Merci beaucoup de la question, Jati.
En fait, elle me donne l’occasion de saluer un autre fonctionnaire, Mark Gwozdecky. Il est le directeur politique du ministère. En m'en venant ici, j'ai demandé à Mark où nous en étions concernant certaines des questions abordées dans le communiqué.
En fait, c’est un thème central de la politique étrangère canadienne depuis un certain temps et c'est un thème majeur du G7 cette année. Comme vous l’avez dit, les ministres des Affaires étrangères du G7 se sont réunis peu après l’attaque de Salisbury, autre cas de violation flagrante des normes internationales par la Russie. En fait, avant la réunion des ministres des Affaires étrangères, le G7 a été en mesure d’agir par une déclaration ferme de solidarité avec nos partenaires et alliés britanniques qui condamnait cette attaque.
Je sais que cela a été très apprécié par le Royaume-Uni, et je pense qu’un message très puissant a été envoyé à la suite de l’attaque de Salisbury grâce à l’action très forte de la collectivité internationale, dont le Canada, qui a expulsé des diplomates russes. Je pense que cette manifestation de l’unité internationale a été très puissante et qu'elle a été un exemple de la façon dont le Canada se sert de sa présidence du G7 cette année pour vraiment jouer un rôle de leadership en rassemblant cette coalition et en appuyant la démocratie et la souveraineté de nos alliés.

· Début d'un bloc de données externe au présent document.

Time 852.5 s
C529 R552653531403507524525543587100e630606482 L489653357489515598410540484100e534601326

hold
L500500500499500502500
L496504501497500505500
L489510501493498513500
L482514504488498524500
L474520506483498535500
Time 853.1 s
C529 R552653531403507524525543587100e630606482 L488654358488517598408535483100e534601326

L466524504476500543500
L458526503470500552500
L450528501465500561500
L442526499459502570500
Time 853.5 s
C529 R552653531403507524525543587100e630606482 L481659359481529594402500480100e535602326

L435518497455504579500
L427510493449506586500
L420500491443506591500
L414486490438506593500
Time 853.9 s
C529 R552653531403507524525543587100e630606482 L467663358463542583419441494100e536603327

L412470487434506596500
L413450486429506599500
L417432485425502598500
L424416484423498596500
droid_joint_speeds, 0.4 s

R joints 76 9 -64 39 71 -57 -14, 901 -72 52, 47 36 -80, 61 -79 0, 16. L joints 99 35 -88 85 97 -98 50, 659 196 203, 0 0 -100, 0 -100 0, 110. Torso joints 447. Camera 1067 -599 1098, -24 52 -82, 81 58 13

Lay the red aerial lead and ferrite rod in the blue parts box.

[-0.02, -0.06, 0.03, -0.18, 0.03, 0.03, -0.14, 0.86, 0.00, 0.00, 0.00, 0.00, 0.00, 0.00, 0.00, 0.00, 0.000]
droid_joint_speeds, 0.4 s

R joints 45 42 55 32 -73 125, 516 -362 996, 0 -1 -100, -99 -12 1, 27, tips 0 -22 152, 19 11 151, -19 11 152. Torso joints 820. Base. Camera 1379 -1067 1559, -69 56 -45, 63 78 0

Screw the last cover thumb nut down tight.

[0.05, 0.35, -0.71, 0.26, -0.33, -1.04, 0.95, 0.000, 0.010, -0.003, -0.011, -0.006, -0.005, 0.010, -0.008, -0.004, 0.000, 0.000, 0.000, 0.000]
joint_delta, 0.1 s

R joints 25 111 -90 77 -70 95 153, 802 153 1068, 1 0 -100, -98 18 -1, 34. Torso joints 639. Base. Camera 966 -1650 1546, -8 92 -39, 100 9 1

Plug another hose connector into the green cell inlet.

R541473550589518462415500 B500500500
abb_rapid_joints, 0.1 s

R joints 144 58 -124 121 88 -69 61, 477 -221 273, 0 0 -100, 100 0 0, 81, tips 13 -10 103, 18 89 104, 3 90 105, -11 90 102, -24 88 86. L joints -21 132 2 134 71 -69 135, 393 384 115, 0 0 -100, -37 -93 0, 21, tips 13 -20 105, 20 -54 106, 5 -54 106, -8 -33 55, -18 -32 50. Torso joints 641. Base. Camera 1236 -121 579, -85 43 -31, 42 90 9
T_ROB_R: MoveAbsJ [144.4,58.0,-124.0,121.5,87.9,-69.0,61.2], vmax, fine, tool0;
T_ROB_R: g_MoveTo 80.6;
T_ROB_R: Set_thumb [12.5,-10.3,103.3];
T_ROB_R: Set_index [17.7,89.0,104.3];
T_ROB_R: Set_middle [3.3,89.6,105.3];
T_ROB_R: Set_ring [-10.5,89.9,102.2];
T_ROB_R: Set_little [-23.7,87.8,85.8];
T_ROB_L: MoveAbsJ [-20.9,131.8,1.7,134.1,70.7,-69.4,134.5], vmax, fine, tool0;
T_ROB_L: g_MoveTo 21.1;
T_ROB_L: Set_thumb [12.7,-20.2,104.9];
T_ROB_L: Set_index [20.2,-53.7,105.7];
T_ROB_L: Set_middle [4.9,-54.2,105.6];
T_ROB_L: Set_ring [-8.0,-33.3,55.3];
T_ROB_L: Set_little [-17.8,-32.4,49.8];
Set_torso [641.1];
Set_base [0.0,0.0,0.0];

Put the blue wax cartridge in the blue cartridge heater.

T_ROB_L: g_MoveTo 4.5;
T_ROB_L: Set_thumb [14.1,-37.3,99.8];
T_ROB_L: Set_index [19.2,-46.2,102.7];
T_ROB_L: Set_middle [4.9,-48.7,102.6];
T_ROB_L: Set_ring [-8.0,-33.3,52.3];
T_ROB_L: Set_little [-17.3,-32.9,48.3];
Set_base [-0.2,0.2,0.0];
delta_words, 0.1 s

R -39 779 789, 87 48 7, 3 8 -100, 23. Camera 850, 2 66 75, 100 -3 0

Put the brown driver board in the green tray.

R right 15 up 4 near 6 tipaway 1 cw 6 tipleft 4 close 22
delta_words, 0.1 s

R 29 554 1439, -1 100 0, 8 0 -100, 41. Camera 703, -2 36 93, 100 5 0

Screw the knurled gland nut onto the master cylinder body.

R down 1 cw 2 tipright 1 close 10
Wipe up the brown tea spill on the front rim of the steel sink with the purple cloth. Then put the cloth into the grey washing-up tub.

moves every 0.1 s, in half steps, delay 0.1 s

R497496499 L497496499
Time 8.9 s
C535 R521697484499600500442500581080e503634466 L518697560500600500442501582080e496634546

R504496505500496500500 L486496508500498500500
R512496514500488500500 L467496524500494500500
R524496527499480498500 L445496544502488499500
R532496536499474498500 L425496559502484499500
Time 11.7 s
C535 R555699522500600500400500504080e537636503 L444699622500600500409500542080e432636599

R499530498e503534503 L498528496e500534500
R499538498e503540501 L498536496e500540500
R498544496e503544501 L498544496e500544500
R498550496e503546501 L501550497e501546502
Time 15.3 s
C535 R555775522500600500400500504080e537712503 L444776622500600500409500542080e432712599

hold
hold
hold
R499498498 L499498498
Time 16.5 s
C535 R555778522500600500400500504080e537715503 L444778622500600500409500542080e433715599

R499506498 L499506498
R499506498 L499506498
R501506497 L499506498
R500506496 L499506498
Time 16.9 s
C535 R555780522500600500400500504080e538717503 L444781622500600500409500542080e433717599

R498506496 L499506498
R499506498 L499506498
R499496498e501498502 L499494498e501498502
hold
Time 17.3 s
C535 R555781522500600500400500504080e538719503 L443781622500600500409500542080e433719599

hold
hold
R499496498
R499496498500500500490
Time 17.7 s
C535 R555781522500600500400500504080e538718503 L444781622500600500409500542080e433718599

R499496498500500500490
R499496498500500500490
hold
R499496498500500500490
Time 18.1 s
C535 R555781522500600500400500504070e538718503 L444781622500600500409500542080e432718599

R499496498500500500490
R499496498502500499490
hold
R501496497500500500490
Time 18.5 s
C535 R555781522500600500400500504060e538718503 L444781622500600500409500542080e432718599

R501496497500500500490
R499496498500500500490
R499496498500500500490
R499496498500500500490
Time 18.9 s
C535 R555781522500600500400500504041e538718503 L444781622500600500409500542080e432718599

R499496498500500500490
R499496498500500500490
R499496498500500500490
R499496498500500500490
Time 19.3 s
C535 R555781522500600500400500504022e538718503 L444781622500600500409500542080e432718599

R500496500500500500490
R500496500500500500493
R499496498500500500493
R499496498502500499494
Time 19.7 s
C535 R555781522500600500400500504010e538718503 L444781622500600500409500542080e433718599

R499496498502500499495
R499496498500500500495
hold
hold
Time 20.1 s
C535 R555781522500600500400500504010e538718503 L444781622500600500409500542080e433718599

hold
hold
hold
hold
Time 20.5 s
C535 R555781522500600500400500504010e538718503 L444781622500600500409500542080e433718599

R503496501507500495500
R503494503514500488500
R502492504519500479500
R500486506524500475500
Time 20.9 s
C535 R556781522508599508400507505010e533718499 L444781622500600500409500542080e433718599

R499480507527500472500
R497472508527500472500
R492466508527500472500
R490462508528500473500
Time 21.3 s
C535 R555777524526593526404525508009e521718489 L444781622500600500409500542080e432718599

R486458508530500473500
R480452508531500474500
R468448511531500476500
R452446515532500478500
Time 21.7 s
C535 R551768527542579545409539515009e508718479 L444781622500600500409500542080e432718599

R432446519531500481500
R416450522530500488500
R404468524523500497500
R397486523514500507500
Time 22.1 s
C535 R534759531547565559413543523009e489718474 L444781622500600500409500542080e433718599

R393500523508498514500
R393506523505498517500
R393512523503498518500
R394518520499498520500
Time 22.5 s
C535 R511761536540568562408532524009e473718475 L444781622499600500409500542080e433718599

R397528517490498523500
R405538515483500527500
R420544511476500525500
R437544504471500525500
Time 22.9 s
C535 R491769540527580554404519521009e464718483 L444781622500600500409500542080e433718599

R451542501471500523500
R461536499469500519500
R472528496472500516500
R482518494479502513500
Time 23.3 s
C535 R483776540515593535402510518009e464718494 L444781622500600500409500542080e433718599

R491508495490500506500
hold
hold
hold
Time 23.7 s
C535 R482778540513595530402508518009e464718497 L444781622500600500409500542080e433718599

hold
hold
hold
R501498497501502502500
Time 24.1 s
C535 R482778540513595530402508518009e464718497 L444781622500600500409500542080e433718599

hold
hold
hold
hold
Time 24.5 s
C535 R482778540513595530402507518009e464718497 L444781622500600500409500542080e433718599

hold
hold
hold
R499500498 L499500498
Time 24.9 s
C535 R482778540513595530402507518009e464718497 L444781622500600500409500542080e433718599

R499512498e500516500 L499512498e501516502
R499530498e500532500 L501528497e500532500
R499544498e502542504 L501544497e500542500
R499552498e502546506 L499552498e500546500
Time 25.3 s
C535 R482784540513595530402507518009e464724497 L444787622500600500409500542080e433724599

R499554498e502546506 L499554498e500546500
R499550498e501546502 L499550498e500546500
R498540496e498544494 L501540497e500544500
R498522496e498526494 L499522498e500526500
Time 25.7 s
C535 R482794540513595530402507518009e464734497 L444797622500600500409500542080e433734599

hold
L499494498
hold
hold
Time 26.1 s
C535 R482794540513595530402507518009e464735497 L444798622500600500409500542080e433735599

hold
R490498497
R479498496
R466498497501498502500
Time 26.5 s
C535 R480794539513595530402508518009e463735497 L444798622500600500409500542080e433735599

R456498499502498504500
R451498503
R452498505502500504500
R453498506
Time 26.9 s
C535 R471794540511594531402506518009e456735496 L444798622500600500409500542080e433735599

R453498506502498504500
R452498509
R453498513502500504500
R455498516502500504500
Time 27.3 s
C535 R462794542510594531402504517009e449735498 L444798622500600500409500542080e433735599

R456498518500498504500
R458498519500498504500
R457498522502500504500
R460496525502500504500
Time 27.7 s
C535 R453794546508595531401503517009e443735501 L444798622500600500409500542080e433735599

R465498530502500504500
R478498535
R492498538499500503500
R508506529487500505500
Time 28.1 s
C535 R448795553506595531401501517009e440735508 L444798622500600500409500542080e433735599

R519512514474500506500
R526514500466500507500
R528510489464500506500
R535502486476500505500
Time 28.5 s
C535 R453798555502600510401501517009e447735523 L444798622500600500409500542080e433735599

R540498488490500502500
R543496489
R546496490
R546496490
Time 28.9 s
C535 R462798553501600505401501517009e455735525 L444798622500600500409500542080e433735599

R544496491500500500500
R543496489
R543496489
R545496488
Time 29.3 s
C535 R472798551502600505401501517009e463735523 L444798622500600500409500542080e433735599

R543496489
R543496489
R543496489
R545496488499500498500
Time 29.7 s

Je remercie le Comité de son travail sur la loi Magnitsky, dont j’ai parlé tout à l'heure. Il s’agit, bien sûr, d’un instrument supplémentaire important, mis à notre disposition dans notre panoplie diplomatique et que nous avons pu utiliser dans le cadre de notre politique à l’égard de la Russie.
Le Canada est très engagé et il appuie ses partenaires, les Pays-Bas et l’Australie, dans le récent rapport sur la tragédie du MH17, autre exemple important. Comme nous en avons discuté au sujet des Rohingyas, c’est un exemple de l’importance de l’ordre fondé sur des règles, de l’importance de recueillir des preuves et de l’importance et de la valeur de demander des comptes. C’est une question que le Canada suit de très près et qu’il continuera de suivre de près. Je pense que c’est une question importante qui émerge en cette année de présidence du G7.
J’aimerais faire une dernière remarque, qui a certainement intéressé les ministres des Affaires étrangères du G7 et qui, je crois, sera un enjeu important lorsque les dirigeants du G7 se réuniront très bientôt. Je parle de l’importance de défendre nos démocraties contre l’ingérence étrangère. Nous constatons, particulièrement de la part de la Russie, une tentative très orchestrée pour miner nos institutions démocratiques de l’intérieur et pour compromettre la crédibilité et l’efficacité du fonctionnement de nos démocraties. Il est très important pour nous Canadiens d’en être conscients et de travailler fort pour défendre nos démocraties. Je dis bien « nous Canadiens » et pas seulement parlementaires.
C’est une question dont j’ai discuté avec le premier ministre de l’Estonie la semaine dernière. Il est venu, accompagné du responsable de la lutte contre les cybermenaces en provenance de la Russie. Ce fonctionnaire a dit que c’était peut-être plus facile en Estonie que dans d’autres pays, parce que leur population est très bien préparée et a des défenses naturelles. Je pense que c’est une leçon que toutes les démocraties peuvent et doivent tirer de pays comme nos partenaires des pays Baltes et de pays comme l’Ukraine. C’est une menace qui a peut-être commencé dans les pays Baltes et en Ukraine, mais c’est un problème qui nous touche de près aussi, au Canada.
Je pense que c’est une question importante à laquelle les grandes démocraties industrielles du monde — c’est ce qu’est le G7 — doivent s’attaquer. Nous le constatons, et le Canada joue un rôle de premier plan à cet égard.